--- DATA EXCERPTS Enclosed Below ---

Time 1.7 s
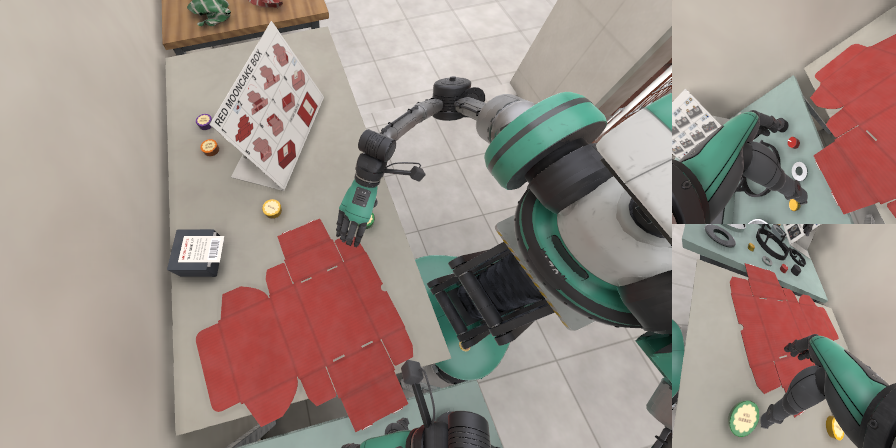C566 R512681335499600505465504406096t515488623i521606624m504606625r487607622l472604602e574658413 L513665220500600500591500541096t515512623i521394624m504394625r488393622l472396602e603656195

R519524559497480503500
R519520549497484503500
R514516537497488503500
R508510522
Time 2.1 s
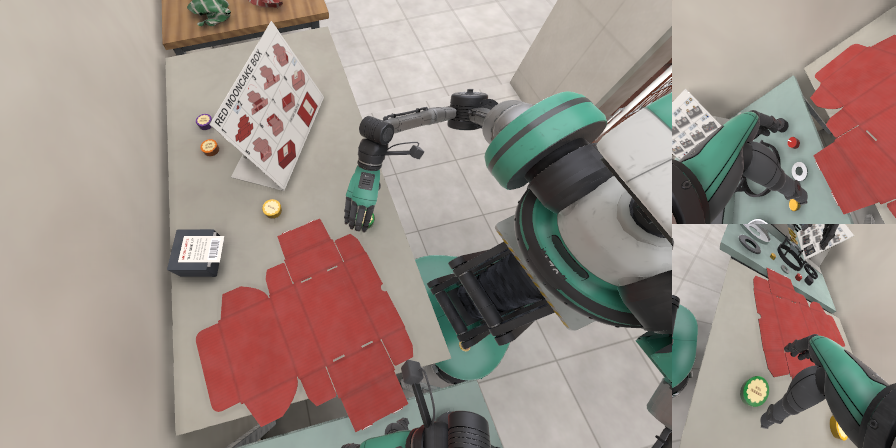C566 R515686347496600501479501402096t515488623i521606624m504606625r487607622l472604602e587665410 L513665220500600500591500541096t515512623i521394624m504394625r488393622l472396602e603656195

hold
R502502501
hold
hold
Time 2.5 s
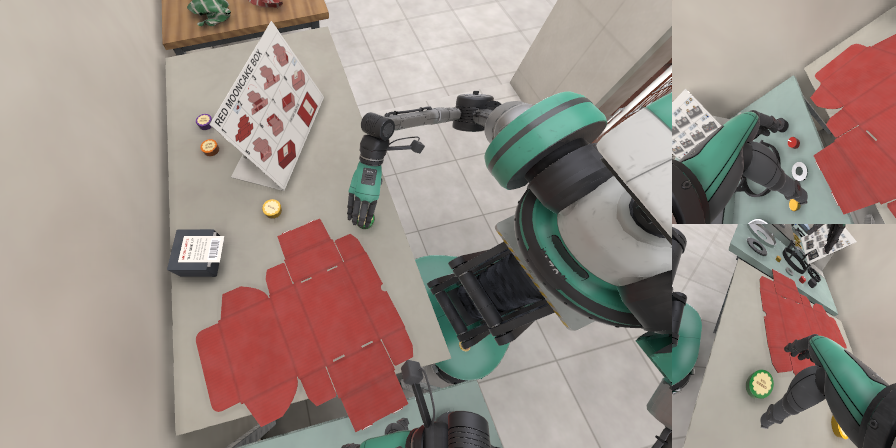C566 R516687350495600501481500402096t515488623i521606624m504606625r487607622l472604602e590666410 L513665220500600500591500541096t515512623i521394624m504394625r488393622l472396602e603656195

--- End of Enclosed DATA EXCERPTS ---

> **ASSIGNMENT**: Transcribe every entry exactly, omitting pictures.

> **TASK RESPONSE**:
Time 1.7 s
C566 R512681335499600505465504406096t515488623i521606624m504606625r487607622l472604602e574658413 L513665220500600500591500541096t515512623i521394624m504394625r488393622l472396602e603656195

R519524559497480503500
R519520549497484503500
R514516537497488503500
R508510522
Time 2.1 s
C566 R515686347496600501479501402096t515488623i521606624m504606625r487607622l472604602e587665410 L513665220500600500591500541096t515512623i521394624m504394625r488393622l472396602e603656195

hold
R502502501
hold
hold
Time 2.5 s
C566 R516687350495600501481500402096t515488623i521606624m504606625r487607622l472604602e590666410 L513665220500600500591500541096t515512623i521394624m504394625r488393622l472396602e603656195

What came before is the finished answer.